Sin embargo, encontramos, según Escohotado, la formulación más acabada del comunismo (hasta que vino Marx) en la prédica  del Sermón de la montaña, que Jesús de Nazaret dio a sus seguidores. Donde se glorifica la pobreza y se ensalza a los desheredados de la tierra, que alcanzarán a ser restituidos en su lugar preferente en la otra vida. En ese y otros pasajes de los evangelios estaría entonces la semilla del comunismo. La celebración del pobre y la condenación del rico llegarían al paroxismo en Hechos de los apóstoles 5, 1-2, cuando Ananías y Safira caen muertos por quedarse un tanto de lo vendido. En vez de entregarlo entero a la comunidad. Y en aquella terrible “ricos habéis engordado para el día de la matanza”, Carta de Santiago 5, 5.

No obstante, conviene situar las cosas en su contexto, y matizar en lo posible. Por un lado, es necesario comentar que el mensaje de Jesús es más amplio de lo que parece, no solo habla de igualdad, sino que también ensalza el mérito, véase la parábola de los “talentos”.

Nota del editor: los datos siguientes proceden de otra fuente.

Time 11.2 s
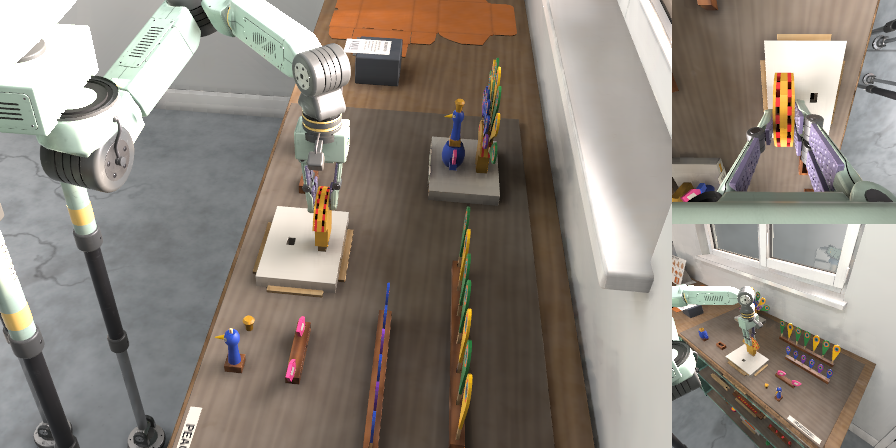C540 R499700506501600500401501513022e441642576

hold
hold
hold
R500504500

En cuanto a la condena de la riqueza, veamos. Los trabajos de Antonio Piñero se basan en la investigación aceptada por la mayoría de estudiosos del cristianismo. Y nos recuerdan que tanto Jesús, como luego Pablo, y los primeros cristianos en general (también quienes escribieron los evangelios), vivían en el convencimiento de que el final de los días era inminente. De ahí el rechazo a acumular bienes materiales, al trabajo que fuera más allá de la mera subsistencia, o al comercio. También está el escaso aprecio de Pablo por los matrimonios o la procreación en general, y que animara a la abstinencia sexual. Es importante tener en cuenta que estas no podían ser normas de conducta para una comunidad de fieles en Cristo que durara siglos.  Es ese un panorama que aniquilaría una sociedad en poco tiempo, como es lógico.

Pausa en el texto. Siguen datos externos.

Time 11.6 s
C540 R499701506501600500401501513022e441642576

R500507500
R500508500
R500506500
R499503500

Por otra parte, el Reino que anuncia Jesús, siempre siguiendo la interpretación común de los investigadores, y en concreto de Piñero, no es solo espiritual, sino también material. En tanto que Jesús es judío, defiende la ley judía, y debería propugnar el Reino conocido por todos en las escrituras (pues nunca dice que sea otro). Ya que, además, no se preocupa en realizar una descripción exhaustiva de tal reino, pues quienes conocen la tradición ya saben cómo habrá de ser. Ese será un reino, repetimos, de abundancia material. Y ahí no cabe la ascesis ni la represión del instinto comercial y de acumulación, que sí rigen en las circunstancias excepcionales que anteceden a las postrimerías y la restauración del Reino de Israel por Dios mismo.

También hay que recordar que Jesús no es el primer profeta en afear a los ricos sus dispendios y anunciar el socorro de los pobres, esto es algo que encontramos en toda la tradición judía (y el mismo Escohotado lo reconoce cuando recuerda la soflama de Isaías contra quienes gozan en este mundo), y no será muy acertado ver ahí comunismo. Quizá sí fue uno de los primeros, con los esenios, en vilipendiar la riqueza.

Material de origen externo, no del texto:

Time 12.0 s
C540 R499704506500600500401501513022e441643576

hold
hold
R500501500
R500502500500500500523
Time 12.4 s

En cualquier caso, las llamadas a la pobreza y el desprecio a los ricos están en el Nuevo Testamento, quizá con una intensidad desconocida hasta entonces, y serán escuchadas por masas enfervorizadas de campesinos en la Edad Media. Masas que, por cierto, apenas se alteraron cuando la mayoría estaba en la miseria y sí estallaron ante los nuevos ricos. Aquellos que desafiaron el veto al comercio y desbrozando los caminos olvidados trastocaron un mundo en el que los siervos no tenían derechos. Cuya vida y libertad pertenecía a los señores. Con estos aventureros nacen los burgos fortificados, donde renace el derecho y pierde fuelle el “merum imperium” tan afecto a los señores feudales. Hay que recordar que hasta ese florecimiento el principal comercio lo será de personas, con el secuestro o compra sobre todo de doncellas blancas (de ahí la expresión «trata de blancas») por parte de bizantinos y turcos sobre todo. Muchos europeos participaron en esos intercambios inhumanos ante la ausencia de otros medios más lícitos para prosperar.

El comercio (de bienes y no de personas) se va consolidando, con jalones como la letra de cambio (usada en primer lugar por los templarios), la contabilidad de partida doble, etc. La gran riqueza que afluye en el Renacimiento será ocasión para una nueva edición de revueltas comunistas de extraordinaria violencia que estallan en Alemania sobre todo. Recordando que el dinero es inmoral. En esa época, protestantes y católicos coincidirán en no condenar el comercio, sino bendecirlo, y rechazar las llamaradas de rencor y fanatismo propias de los defensores de la “restitución” de la igualdad primigenia.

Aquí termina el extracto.